Some Initial Thoughts: Everything is Annatta
In a video on Anatta, Mae Yo talked about a mango seed, how while it is still a seed it is not yet anatta, but when it is planted and becomes a tree then it is anatta. I was able to follow her description, but something about it troubled me…
The starting point of my practice had been impermanence – anicca – the first of the 3 common characteristics. With just a little consideration, it quickly became clear that everything was anicca, nothing was ever fixed or permanent.
The second common characteristic, dukkha, took a whole lot more contemplating. I had been so convinced that there was dukkha in the world, of course, but also sukkah. It wasn’t until my dukkha deep-dive (see the last chapter of this blog, ‘Everything is Dukkha’) that I was able to understand that everything is dukkha. Just more or less dukkha. The problem was that my mind created a blind spot, refused to see dukkha, even mistaking it at times for sukkah. But my wrong view, my misunderstanding, didn’t change the truth –everything is always dukkha.
Now, as I turn my attention to the last of the common characteristics, anatta, my impulse is that it must be the same as anicca and dukkha: Everything is always anatta. My task then is testing this theory, gathering evidence to prove (or disprove it). How can I start understanding this most tricky, slippery, subtle worldly condition? That was the task I decided to work on.
I though more about Mae Yo’s mango seed: How can I prove that even when it is in the seed state, the seed already has the nature of anatta? How do I understand anatta in terms of seeds, or any other rupa object?
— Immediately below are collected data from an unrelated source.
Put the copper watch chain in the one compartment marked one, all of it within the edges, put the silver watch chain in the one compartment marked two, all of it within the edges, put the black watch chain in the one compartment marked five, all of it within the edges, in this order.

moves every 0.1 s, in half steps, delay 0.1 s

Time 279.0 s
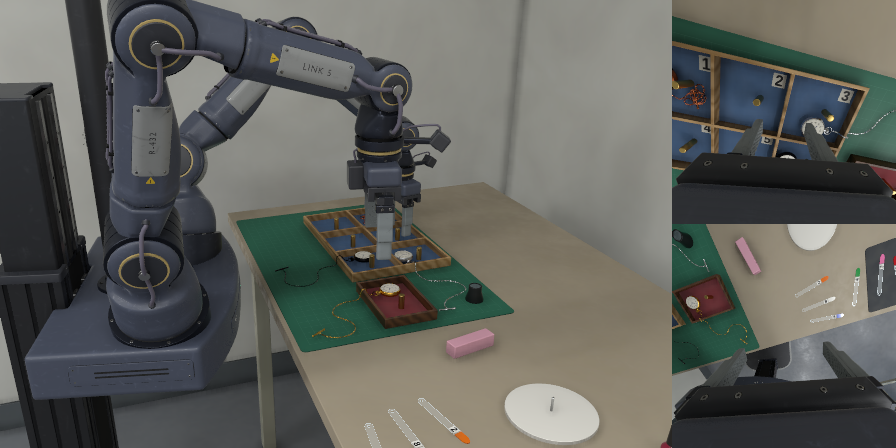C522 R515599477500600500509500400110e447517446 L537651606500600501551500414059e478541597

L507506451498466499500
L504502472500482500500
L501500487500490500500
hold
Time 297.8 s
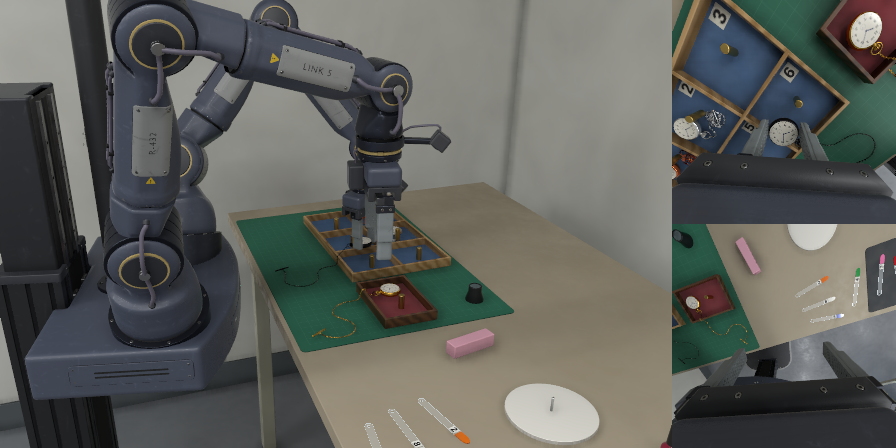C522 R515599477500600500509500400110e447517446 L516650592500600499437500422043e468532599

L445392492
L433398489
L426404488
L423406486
I considered a past contemplation: Bubbles and anatta. I find the bubble to be the perfect physical illustration of anatta in rupa terms: The nature to pop is the nature of the bubble, it was always anatta. While it exists, it isn’t even one thing, it isn’t a solid ‘mountain’, it is a constantly shifting-changing-slipping-sliding over itself form, it’s never a fixed thingified thing. But we zoom in on the part that stays fixed, the vague dominess, a shape that allows us to assign it a fixed identity, to name it, to give it sammutti, a supposedly fixed form we call a bubble. The truth is, the bubble is always shifting as it marches along toward manifesting its nature of ultimate cessation, but the continuity of 1 aspect of its form is enough for us to call it bubble.
In fact, its actually somewhat arbitrary — bubble has many aspects after all — but we choose the outside shape, the thing that in rupa persists over time, to define and name that thing. Just as I use my body, the shape that persists over time, to define and name an Alana identity.
I watched Mae Yo’s video on Anatta again, this time with Eric: Eric said that what he understood was that things do clump into form, but there is nothing intrinsic, no identity in that form. It’s just a phase through which something passes.
His take really resonated with me. I can call something a chair, a house, an Alana. But those things have no inherent meaning or value, they are just temporary states through which the 4 elements (and in the case of an alana, the 5 aggregates) pass through before disintegration. A state is not an identity, it can’t be, it arises and ceases subject to causes and conditions. Where would a fixed identity lie in all that flux? How can I assign identity to something conditional? If its conditional it proves only the conditions that led to arising –conditions that shift, change, disappear — it can’t prove a master, a controller, a thing that exists beyond the process of causes and effects, arising and ceasing. When I really think about it, identity is kind of a stretch in the absence of both permanence and autonomy.
The problem is that I imagine there is identity in a state. Just the way I imagine there is sukkah in less dukkha. My imagination obscures the truth and the more permanent a state appears –the more solid, the longer it stands, the more easily I can imagine its fixedness — the more easily I can super impose identity. No self admits there are states, temporary clumps; the mango seed has a seed state, the bubble has a spherical state, in this lifetime my body facilitates and alana state. There is just no identity. No atta.